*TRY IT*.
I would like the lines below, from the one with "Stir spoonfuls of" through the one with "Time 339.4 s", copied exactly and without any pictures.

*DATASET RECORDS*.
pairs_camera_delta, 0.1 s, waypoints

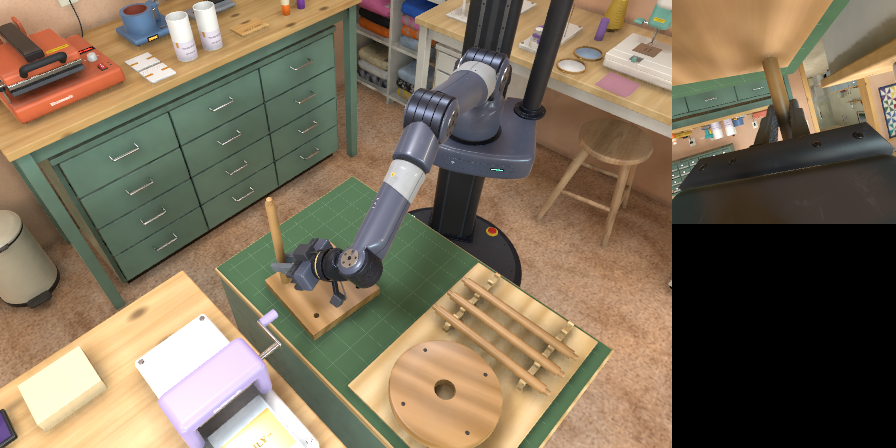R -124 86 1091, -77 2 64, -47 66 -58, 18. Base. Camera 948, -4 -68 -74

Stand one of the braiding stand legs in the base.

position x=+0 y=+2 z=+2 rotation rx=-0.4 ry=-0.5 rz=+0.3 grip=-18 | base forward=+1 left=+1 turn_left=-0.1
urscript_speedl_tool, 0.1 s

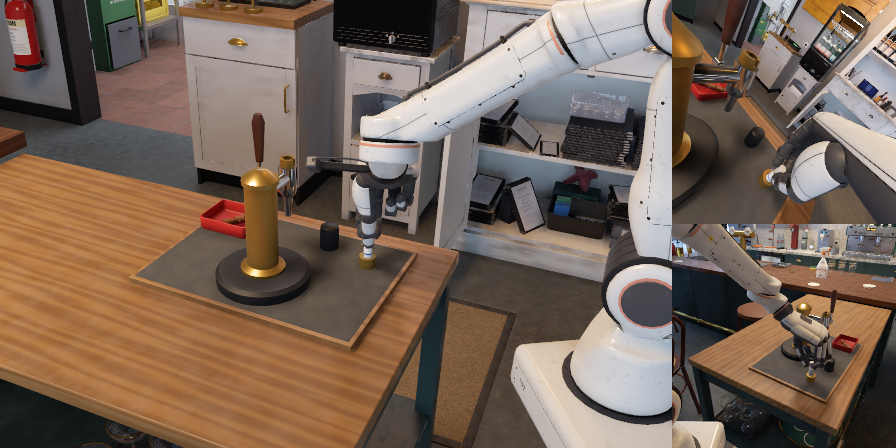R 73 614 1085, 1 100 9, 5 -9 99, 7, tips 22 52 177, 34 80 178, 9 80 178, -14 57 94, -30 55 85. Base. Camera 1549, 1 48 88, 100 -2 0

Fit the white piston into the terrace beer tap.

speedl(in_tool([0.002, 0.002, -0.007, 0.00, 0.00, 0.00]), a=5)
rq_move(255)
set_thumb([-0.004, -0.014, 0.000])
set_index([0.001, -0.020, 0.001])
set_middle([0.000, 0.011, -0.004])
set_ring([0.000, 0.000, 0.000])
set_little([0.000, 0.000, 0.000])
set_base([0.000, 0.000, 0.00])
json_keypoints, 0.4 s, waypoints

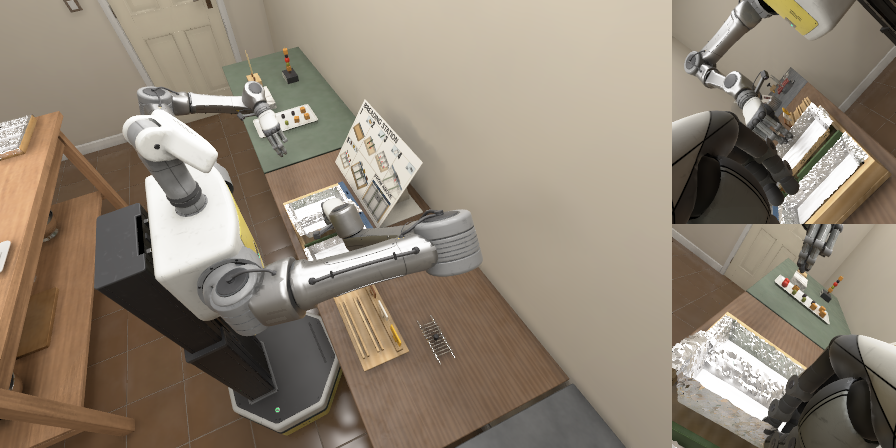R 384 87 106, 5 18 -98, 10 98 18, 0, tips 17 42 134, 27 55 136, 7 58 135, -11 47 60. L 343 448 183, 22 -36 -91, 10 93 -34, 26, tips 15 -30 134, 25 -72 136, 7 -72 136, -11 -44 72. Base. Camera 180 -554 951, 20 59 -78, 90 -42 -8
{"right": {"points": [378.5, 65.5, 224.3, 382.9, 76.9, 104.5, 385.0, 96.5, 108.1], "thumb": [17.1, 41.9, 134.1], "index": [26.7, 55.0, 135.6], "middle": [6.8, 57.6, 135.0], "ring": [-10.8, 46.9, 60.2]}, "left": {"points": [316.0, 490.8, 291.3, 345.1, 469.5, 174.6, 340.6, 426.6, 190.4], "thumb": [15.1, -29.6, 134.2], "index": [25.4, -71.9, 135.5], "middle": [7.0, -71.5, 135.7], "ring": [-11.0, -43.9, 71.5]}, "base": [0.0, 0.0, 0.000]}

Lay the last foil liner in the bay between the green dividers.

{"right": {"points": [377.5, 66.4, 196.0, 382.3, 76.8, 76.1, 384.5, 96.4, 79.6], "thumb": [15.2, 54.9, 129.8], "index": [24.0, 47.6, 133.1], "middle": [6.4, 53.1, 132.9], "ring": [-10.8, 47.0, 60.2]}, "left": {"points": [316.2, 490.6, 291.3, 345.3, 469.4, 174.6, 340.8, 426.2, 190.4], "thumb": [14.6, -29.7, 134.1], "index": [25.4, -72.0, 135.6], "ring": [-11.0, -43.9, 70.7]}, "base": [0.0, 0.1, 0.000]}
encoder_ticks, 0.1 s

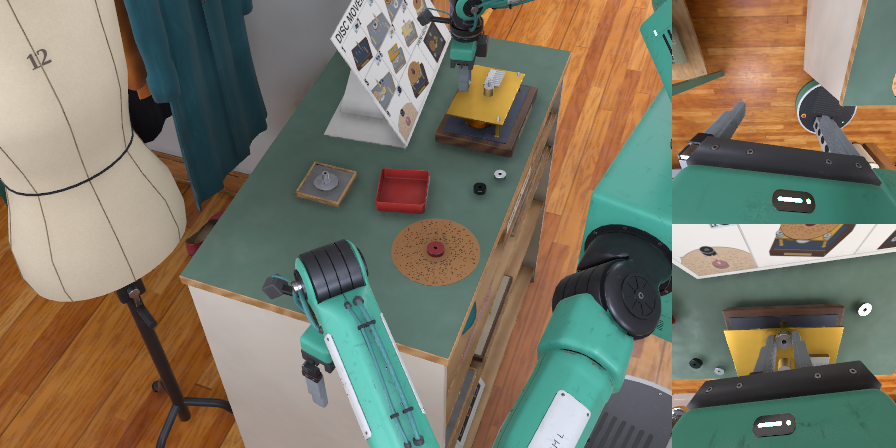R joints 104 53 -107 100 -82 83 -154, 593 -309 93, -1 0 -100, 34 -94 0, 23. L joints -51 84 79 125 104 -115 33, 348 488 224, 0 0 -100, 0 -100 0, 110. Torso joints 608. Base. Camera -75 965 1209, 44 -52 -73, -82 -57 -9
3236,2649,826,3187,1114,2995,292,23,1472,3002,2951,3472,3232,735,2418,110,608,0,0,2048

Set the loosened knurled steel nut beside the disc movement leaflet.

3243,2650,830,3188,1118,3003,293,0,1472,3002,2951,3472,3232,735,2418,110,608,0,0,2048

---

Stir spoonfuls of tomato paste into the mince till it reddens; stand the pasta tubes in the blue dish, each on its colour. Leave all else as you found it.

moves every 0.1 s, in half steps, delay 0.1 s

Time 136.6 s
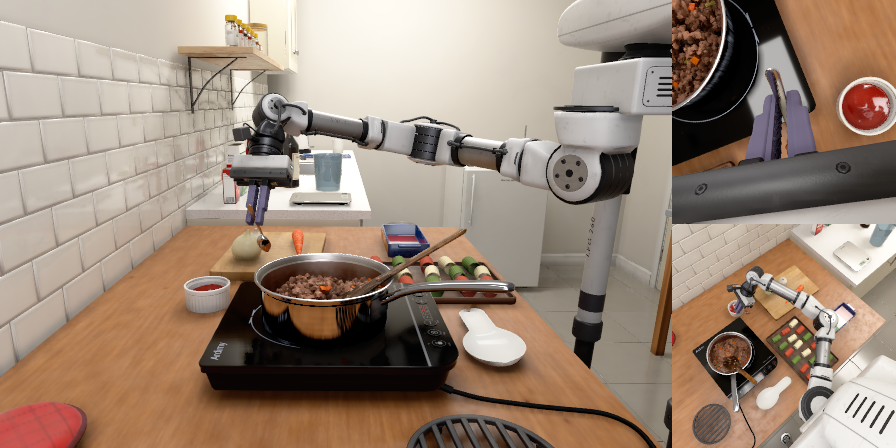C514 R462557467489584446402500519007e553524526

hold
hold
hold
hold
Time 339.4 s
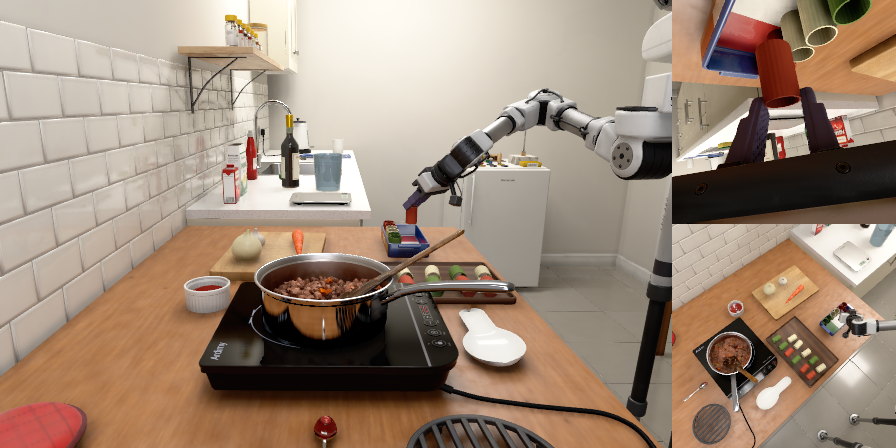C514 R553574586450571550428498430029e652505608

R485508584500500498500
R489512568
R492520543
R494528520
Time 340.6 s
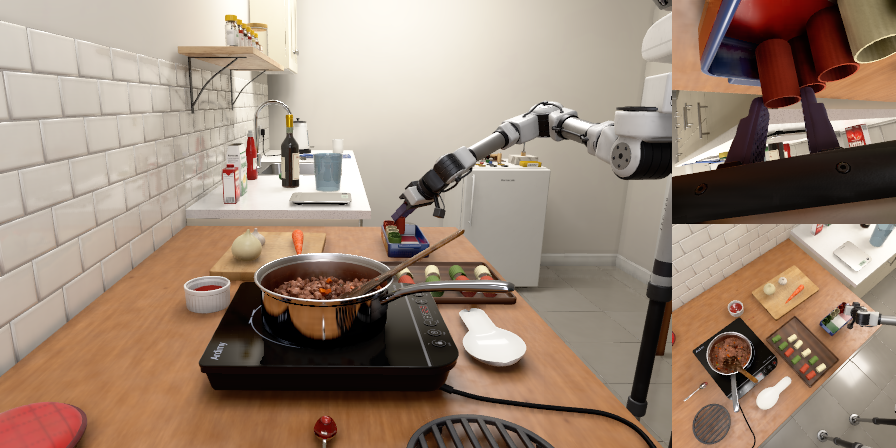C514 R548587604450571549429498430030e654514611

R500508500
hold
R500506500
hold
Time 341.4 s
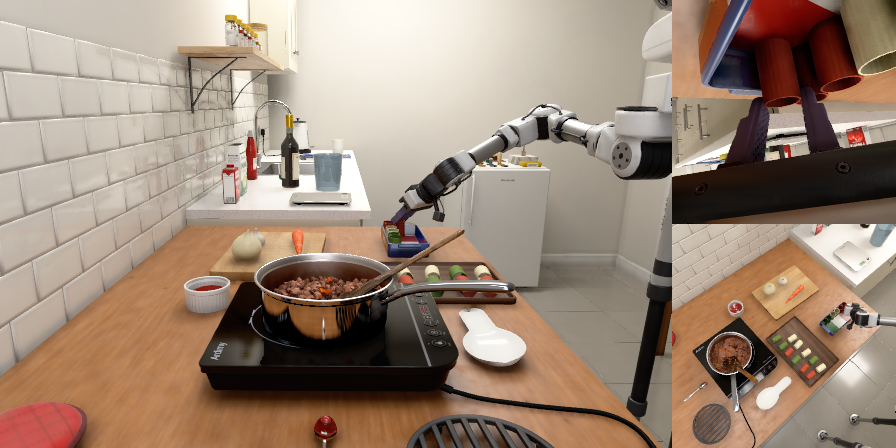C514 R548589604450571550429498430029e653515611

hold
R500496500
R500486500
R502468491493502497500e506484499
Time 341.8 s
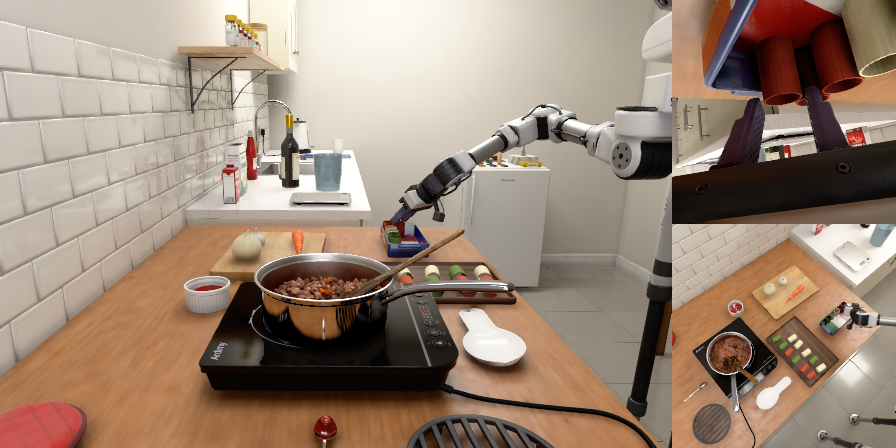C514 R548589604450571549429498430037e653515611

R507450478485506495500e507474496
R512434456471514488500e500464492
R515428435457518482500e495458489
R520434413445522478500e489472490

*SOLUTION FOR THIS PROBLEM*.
Stir spoonfuls of tomato paste into the mince till it reddens; stand the pasta tubes in the blue dish, each on its colour. Leave all else as you found it.

moves every 0.1 s, in half steps, delay 0.1 s

Time 136.6 s
C514 R462557467489584446402500519007e553524526

hold
hold
hold
hold
Time 339.4 s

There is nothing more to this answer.